The only thing that was disappointing about the dinner was that it was actually not included in the price of the room (only breakfast was). We paid a little over $100 a person since we also added sake and whiskey, but I would say it’s well worth it compared to some of the more expensive tasting menus in western restaurants.
For breakfast, we were also able to schedule the time for the meal service, so we picked a late time after we had gone out for an early morning walk. Unlike dinner, it was served in one giant course that I was barely able to finish, even after the walk. As you can see above, the meal contained a multitude of small dishes alongside the “main course” of the ginseng porridge in the bottom left.
Service and Amenities
During our entire stay, it felt like we were the only guests at the inn. We had the same staff member attending to us during the entire evening and she was very respectful in a traditional Japanese way. For example, during our dinner, she would bring each course, and after explaining the dish, she would close our sliding doors to give us privacy and wait outside for the kitchen to bring her the next course. Many of us who are used to western culture may not be entirely comfortable with the near servant-like attitudes of these staff members, especially when they seem to apologize for every little thing that may not make us perfectly comfortable.

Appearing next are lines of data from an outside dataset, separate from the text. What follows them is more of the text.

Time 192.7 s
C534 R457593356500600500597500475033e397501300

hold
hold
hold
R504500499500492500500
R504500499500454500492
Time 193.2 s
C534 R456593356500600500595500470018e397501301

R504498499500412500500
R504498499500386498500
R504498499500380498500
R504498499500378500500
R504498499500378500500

After the dinner, I ventured out to the public bath in the inn. The men’s side was empty except for one guy who was on his way out, so I had the entire place to myself. The area was separated into three rooms: an entrance with showers and washing sinks, an indoor hot water bath, and an outdoor bath. The communal area was peaceful and relaxing and it was great to unwind there after a long day of walking around.

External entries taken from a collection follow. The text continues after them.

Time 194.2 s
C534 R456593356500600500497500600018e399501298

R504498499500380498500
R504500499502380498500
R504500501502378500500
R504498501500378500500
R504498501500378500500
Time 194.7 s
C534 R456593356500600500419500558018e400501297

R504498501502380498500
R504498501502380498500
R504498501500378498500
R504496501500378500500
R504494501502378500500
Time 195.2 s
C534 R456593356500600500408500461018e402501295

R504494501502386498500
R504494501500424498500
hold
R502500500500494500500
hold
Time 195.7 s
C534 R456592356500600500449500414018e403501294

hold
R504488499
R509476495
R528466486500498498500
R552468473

After spending some time at the public baths, we got ready for the massage we had scheduled earlier. Scheduling the massage was as easy as calling the front desk and giving them the time. At precisely 10:30pm, two massage therapists showed up at our room door and we received the massages on our futons in our rooms. The prices were actually reasonable (about $60 for a 60-minute massage) since the ryokan didn’t have massage therapists in-house but instead worked with an outside business.
In the morning before we left, we finally spent some time in our backyard and the private onsen that received its water directly from the hot springs of the Arashiyama mountains. The main reason we didn’t check it out the previous evening was that during summer nights, many insects (some quite large) enjoy hanging out in the backyard area since the ryokan is a source of light in the mountainous forests of Arashiyama. It was a luxurious experience for sure, and the view was amazing as well. But was it worth it?
In the end, I definitely do not regret staying at Ryotei Rangetsu during my trip to Kyoto and I highly recommend it if you’re interested in a traditional Japanese ryokan. However, I would skip out on the private onsen. All in all, we paid about $800 for the room for one night because of it ($1,000 if you include dinner), and the price goes down to around $400 (still not cheap, but much more reasonable) if you get a room without a private bath! Plus, the public baths are great and likely will not have many people anyway, so the private onsen is not really necessary.
I hope you enjoyed this post and will give traditional ryokans a thought when you visit Japan in the future. I’m excited to hear your experiences too, since I only stayed at this one particular ryokan during my visit.